Are YOU using the TOOL, or is the TOOL using YOU? Think about it!
Well their exports are: coal, iron ore, gold, meat, wool, alumina, wheat, machinery and transport equipment.
FRA: STFU GTFO
I assume that by "safe" they mean no phishing, no viruses, no botnets, no trojan horses...
Our Christian groups control our over air & pressure cable TV networks in the USA and tried to filter the internet too.
How do they plan to filter satellite internet? Drop a large mesh net around all of Australia?
It seems to me that the very idea an ISP is allowed to interpret the data you transmit over their service *in any way* is akin to the phone company listening in on all your phone calls. Now we know in the US that's business as usual, at least in Australia it doesn't take an telco whistleblower for them to find out about it.
Time to buy stock in some VPN service companies, I'd say...
Would be for all major websites outside of Australia to start blocking Australia surfers preemptively, redirecting them to a page informing them they are being blocked from accessing this site due to the government's filter.
If they choose not to be full participants of the internet, why should the rest of it (that isn't blocked) cooperate with them?
Tell him exactly how you feel.
Senator the Hon Stephen Conroy
Minister for Broadband, Communications and the Digital Economy
Deputy Leader Of The Government In The Senate,
minister@dbcde.gov.au
Tel: 03 9650 1188
Fax: 03 9650 3251
sustainable living
Furthermore, the technical, financial and freedom of expression (as upheld through our constitution) issues are well documented and those in themselves should be more than enough to kill any further life in this poorly planned, poorly executed and poorly though-out plan.
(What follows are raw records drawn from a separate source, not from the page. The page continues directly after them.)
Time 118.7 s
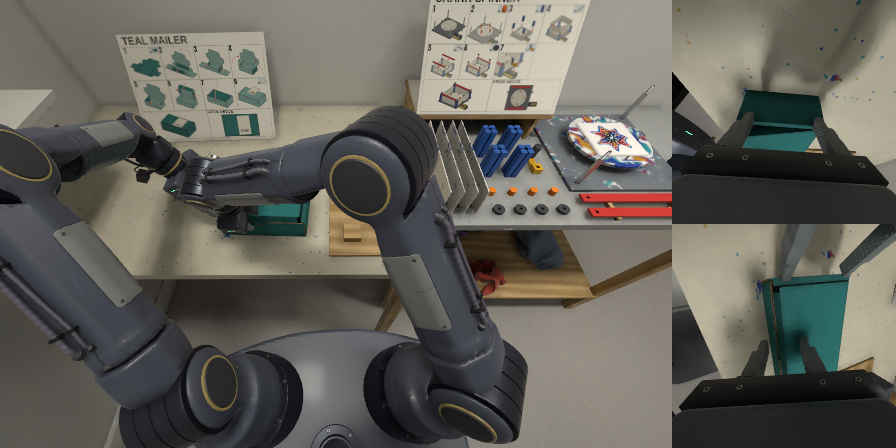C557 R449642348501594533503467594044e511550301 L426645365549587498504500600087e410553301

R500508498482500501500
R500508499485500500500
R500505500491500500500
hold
Constitution fail. There is no such protection under the Australian Constitution. We have no bill of rights. This is not the Almighty US of A. Are you sure you're a politician? If so, that's a bit scary... though not surprising.
http://en.wikipedia.org/wiki/Australian_constitution#Protection_of_rights
-Steve http://www.stevennicholson.com
Yes I know that.. my point was more along these lines http://en.wikipedia.org/wiki/Australian_constitutional_law#Implied_rights
However I can see that I may not have been clear in exactly what I meant.... and I agree that not having a Bill of Rights is rather poor on our part...
PS I'm not actually a politician simply a lowly paying member of the ALP... I also hope that I would be able to...express... my limited knowledge of the constitution a little better had I been one :)
Did you understand the headline - "Some of Australia's Tubes are About to Be Filtered"?
Yes? - you're a geek!!. No? - Congratulations, now get off slashdot, and spend some time with real people, before it happens to you.
And, have you ever heard anyone in real life refer to the internet at "tubes"?
I'm a software visionary. I don't code.
We do have a implied freedom of POLITICAL expression in Australia. So says the High Court. But yeah, you're right. It doesn't cover all expression, and the link with the internet filtering debate is tenuous.
Does anyone have a list of the sites that the Australian Government wants to block. After all, I don't live in Australia so it isn't illegal for me to look at what the Oz-ies are being silly about. Indeed, it isn't illegal for an Oz-ie to look at these sites. Yet. So whom do they want to block?